Michelle Obama honors museum studies alumna

UMSL museum studies alumna Elizabeth Pickard (right) hugs first lady Michelle Obama after accepting the 2014 National Arts and Humanities Youth Program Award at a White House ceremony on Nov. 10. (Photo by Steven E. Purcell)

A hug from first lady Michelle Obama and an award made Nov. 10 a good day for Elizabeth Pickard, MA museum studies 2007.

At a White House ceremony, the University of Missouri–St. Louis alumna accepted the 2014 National Arts and Humanities Youth Program Award on behalf of the Missouri History Museum’s Teens Make History, a program she founded.

“Receiving this honor from the first lady means so much to all those who have worked so hard on the Teens Make History program,” said Pickard, director of interpretive programs for the Missouri History Museum. “We began this program with the desire to make a lasting impact in a kid’s life beyond the school hours, particularly for at-risk youth. We wanted to bring together young people from across the region and with diverse backgrounds, and challenge them to rise above their expectations for themselves.”

Pickard jointly accepted the honor with Amesha Payne, a current Teens Make History student who attends the Carnahan School of the Future in St. Louis.

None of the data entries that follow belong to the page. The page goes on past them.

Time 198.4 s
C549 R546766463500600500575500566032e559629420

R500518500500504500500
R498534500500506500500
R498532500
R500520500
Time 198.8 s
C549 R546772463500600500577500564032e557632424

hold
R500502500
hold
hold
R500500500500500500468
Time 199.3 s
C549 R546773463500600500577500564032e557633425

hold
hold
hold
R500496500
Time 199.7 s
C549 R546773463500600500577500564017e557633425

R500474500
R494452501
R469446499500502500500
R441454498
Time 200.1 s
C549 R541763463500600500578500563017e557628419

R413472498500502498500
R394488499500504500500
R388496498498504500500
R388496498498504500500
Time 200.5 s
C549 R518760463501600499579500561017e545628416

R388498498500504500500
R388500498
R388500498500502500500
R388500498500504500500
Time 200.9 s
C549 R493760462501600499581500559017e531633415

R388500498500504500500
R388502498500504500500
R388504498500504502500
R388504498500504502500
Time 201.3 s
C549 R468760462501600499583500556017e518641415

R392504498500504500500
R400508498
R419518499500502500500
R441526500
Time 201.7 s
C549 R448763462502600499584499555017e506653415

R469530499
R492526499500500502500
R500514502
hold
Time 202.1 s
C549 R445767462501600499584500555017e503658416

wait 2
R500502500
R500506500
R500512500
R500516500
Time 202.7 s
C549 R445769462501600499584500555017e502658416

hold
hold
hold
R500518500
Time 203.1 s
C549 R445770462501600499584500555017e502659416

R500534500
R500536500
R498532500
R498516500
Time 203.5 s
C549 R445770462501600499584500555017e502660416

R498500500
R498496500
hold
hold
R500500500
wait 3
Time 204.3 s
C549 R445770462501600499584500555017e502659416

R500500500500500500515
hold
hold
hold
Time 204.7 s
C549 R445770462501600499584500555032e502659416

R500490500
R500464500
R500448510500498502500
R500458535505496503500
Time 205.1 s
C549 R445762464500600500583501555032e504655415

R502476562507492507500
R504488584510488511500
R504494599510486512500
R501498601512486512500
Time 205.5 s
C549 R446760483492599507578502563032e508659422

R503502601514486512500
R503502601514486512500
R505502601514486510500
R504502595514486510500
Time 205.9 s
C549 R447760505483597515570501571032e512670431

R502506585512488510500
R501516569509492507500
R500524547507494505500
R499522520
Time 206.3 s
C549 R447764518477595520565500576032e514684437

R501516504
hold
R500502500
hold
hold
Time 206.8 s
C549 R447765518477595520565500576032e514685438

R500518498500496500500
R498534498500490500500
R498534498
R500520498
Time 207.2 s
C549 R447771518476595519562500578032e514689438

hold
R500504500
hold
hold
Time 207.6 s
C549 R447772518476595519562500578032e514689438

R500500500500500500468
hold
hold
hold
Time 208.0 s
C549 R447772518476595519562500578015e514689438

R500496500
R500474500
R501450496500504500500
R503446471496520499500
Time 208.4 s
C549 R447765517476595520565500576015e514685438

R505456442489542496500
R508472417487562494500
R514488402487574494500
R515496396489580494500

Pickard founded the Teens Make History for the Missouri History Museum in 2007. The work-based learning program encourages high school students to develop key professional skills, build self-confidence and explore the complexities of history. Students must first complete an eight-week museum studies workshop before they can apply for one of the paid, long-term apprenticeships at the museum. Participants complete real work projects.

Teens Make History was one of 12 after-school programs chosen from across the country for the prestigious honor. The awardees were chosen from a pool of more than 350 nominations and 50 finalists.

The award recognizes the country’s best creative youth development programs for using engagement in the arts and the humanities to increase academic achievement, graduation rates and college enrollment.

In addition to being recognized by the White House, the program will receive $10,000 and a year of communications and capacity-building support from the President’s Committee on the Arts and the Humanities.